Blueberry season is over, I know (I just don’t want to admit it), but I still had about 1 cup left in my freezer and I had to come up with something to take to a gathering today. They are whole wheat and mostly refined sugar free. You could easily omit the streusel topping (but, hello, that’s my favorite part). Or you could experiment by subbing in Sucanut for the brown sugar – if you’re crunchy like that.


Photo by Nadia Prigoda-Lee


Photo by Nadia Prigoda-Lee


White Whole Wheat Blueberry Muffins 

with Streusel topping

Streusel Ingredients

  • 1/4 C white whole wheat flour
  • 1/4 C packed brown sugar (or Sucanut)
  • 1/2 tsp. ground cinnamon
  • 2 T butter (cold)

Muffin Ingredients

  • 1 3/4 C white whole wheat flour
  • 1/2 tsp. cream of tartar
  • 1 1/4 tsp. baking soda
  • 1/4 tsp. salt
  • 1 egg
  • 6 T butter, melted
  • 2/3 C maple syrup
  • 1/2 C milk (I used almond milk)
  • 1 C blueberries (fresh or frozen)


1. Preheat oven to 400°F. Grease 12 regular-size muffin cups (I used pure non-hydrogenated lard) or use paper baking cups.
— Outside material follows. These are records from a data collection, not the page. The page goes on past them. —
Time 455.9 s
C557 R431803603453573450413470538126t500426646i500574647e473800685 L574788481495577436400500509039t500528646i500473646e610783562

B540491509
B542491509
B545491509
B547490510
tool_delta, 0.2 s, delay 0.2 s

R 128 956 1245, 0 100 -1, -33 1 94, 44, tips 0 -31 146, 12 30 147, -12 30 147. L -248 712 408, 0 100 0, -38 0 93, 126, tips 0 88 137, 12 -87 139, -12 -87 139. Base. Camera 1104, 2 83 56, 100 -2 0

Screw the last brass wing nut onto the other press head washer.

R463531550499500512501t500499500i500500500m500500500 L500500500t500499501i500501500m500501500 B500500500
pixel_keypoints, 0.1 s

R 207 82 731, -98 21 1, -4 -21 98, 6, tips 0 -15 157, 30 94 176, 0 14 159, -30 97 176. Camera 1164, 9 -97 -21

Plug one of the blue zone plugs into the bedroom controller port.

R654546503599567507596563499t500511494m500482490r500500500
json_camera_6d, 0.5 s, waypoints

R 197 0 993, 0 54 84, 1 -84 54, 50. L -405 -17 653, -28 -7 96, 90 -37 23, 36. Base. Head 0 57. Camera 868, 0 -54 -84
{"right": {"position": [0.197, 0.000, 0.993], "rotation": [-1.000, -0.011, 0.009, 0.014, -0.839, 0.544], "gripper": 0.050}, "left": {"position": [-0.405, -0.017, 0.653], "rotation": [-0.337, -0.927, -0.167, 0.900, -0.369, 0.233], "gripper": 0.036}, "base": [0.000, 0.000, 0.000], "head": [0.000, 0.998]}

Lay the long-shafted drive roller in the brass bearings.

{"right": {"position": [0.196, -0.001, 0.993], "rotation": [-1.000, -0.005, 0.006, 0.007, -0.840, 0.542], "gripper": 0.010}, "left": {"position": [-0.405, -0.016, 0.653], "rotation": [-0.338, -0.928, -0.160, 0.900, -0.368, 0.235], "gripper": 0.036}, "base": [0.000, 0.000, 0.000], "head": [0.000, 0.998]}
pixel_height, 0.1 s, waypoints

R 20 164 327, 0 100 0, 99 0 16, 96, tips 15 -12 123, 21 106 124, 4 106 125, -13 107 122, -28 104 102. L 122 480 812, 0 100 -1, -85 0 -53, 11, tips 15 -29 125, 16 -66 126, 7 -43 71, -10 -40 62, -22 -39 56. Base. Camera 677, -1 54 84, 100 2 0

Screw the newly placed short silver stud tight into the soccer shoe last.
2. (Dry ingredients) In a medium bowl, mix together the  1 3/4 C flour, cream of tartar, baking soda, and salt.

3. (Wet ingredients) In a large bowl, whisk together the egg, maple syrup, milk, and melted butter. Add dry ingredients to large bowl and stir just until moistened, but still lumpy. Gently fold in blueberries.

4. Divide batter evenly among 12 muffin cups.

5. For the streusel topping: In a small bowl, mix together the 1/4 C flour, brown sugar, and cinnamon. Cut in 2 T cold butter using pastry blender (or a fork… or your fingers…) until crumbly.

6. Divide streusel topping evenly over the twelve unbaked muffins.

7.  Bake 15-20 minutes. Until golden brown or toothpick inserted in center comes out clean. Let stand for 5 minutes in pan. Remove from pan to cooling rack or serve warm. If using paper baking cups, remove immediately from pan.